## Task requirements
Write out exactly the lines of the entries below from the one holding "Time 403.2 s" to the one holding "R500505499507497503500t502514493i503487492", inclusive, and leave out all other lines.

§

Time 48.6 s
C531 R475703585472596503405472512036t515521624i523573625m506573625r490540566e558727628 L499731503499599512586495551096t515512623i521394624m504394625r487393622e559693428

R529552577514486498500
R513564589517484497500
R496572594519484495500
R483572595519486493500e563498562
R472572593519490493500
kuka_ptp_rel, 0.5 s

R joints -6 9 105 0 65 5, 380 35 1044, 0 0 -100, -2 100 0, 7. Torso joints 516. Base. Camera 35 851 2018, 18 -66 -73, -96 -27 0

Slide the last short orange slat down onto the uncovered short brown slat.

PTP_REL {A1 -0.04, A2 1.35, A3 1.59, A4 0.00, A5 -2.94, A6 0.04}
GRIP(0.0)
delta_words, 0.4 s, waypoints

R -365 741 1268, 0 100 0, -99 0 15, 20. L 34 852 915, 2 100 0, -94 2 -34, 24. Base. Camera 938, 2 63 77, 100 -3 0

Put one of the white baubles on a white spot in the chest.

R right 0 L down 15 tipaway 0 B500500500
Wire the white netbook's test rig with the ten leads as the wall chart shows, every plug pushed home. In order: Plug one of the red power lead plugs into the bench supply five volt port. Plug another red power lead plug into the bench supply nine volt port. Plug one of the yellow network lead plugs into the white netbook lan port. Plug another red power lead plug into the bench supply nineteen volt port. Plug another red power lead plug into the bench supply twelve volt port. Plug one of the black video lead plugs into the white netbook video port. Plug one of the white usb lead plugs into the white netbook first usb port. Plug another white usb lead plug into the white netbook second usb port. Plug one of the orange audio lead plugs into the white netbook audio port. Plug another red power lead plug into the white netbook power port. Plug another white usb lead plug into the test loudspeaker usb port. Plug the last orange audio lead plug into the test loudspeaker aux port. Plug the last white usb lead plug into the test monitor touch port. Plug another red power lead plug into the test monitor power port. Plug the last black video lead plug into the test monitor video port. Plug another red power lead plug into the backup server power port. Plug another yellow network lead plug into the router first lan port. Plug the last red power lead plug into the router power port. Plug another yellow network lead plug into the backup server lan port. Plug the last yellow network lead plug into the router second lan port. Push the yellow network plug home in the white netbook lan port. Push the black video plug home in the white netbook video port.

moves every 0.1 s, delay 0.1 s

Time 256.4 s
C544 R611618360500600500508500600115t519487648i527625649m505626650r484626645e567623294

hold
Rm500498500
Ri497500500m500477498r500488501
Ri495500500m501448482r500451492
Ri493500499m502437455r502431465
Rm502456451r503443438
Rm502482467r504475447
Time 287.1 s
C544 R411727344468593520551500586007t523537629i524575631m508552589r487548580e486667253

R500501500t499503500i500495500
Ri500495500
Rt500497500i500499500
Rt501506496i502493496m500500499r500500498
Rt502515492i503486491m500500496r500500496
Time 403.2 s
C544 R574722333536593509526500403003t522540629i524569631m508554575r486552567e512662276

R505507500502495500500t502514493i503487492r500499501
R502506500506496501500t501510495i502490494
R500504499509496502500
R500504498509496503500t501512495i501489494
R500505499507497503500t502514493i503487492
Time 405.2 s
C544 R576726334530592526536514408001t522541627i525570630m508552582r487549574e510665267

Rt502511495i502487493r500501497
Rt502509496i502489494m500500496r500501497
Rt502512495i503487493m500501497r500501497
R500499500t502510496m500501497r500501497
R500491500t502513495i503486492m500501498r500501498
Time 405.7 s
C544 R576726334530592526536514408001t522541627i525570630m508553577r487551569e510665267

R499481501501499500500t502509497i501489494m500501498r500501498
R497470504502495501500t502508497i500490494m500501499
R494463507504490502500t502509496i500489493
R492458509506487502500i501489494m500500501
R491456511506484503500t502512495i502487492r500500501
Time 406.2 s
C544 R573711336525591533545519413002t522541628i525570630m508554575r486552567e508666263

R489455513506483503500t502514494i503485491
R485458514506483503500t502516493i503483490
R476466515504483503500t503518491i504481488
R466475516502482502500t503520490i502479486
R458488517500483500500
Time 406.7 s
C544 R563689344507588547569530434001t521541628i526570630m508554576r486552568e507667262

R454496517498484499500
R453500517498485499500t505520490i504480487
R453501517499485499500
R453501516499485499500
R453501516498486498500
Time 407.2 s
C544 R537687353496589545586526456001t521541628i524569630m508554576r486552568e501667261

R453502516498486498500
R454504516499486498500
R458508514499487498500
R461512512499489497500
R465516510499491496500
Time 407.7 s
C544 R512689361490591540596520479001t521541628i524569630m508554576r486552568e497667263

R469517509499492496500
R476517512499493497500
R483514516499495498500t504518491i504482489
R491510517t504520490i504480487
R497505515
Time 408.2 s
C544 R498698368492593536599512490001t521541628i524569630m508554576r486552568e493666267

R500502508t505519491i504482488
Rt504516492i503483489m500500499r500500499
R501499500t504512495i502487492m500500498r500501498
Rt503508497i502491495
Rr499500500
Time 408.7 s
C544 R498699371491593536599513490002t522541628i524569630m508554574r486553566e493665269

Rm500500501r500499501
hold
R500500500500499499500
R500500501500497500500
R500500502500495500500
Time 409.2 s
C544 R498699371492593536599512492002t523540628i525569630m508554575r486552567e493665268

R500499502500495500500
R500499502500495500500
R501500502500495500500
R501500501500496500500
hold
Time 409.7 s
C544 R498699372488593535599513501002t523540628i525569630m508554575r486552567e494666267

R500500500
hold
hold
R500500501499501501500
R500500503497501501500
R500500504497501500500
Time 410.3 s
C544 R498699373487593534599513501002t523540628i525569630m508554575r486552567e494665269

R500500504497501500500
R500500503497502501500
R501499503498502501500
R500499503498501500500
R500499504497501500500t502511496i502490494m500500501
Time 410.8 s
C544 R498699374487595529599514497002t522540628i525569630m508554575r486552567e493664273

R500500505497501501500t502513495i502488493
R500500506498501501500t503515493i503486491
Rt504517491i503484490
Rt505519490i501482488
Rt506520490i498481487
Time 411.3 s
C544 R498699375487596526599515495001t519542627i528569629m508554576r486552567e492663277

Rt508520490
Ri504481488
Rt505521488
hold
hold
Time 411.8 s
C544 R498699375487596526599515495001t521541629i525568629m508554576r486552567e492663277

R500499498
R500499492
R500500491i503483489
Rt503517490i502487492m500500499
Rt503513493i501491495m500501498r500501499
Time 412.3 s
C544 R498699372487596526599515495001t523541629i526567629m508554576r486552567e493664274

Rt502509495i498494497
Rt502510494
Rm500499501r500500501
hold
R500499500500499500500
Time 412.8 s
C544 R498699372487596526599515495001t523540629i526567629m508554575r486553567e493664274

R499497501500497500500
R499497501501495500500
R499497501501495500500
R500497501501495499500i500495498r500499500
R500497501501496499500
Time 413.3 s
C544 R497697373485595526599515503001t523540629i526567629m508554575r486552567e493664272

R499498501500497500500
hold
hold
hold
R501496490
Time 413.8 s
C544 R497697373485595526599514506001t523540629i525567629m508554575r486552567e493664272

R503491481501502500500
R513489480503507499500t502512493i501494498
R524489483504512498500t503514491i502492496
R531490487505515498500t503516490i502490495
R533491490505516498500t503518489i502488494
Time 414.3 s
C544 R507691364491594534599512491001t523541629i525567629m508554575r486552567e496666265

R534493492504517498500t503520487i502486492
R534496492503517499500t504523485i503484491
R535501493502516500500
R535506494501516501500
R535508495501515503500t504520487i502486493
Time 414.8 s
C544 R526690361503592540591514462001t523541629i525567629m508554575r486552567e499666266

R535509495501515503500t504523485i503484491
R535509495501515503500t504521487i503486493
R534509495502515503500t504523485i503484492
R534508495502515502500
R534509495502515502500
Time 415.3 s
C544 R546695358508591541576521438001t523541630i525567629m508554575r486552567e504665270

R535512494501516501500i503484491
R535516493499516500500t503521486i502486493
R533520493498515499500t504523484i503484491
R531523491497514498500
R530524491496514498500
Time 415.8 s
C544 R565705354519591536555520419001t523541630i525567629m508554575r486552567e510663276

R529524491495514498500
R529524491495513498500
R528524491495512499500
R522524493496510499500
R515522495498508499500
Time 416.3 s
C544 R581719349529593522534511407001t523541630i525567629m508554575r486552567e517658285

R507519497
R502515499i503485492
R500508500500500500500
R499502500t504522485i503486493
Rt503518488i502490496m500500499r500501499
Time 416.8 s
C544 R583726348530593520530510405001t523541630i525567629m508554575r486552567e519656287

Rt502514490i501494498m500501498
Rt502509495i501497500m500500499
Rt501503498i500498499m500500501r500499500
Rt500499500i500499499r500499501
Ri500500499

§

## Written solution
Time 403.2 s
C544 R574722333536593509526500403003t522540629i524569631m508554575r486552567e512662276

R505507500502495500500t502514493i503487492r500499501
R502506500506496501500t501510495i502490494
R500504499509496502500
R500504498509496503500t501512495i501489494
R500505499507497503500t502514493i503487492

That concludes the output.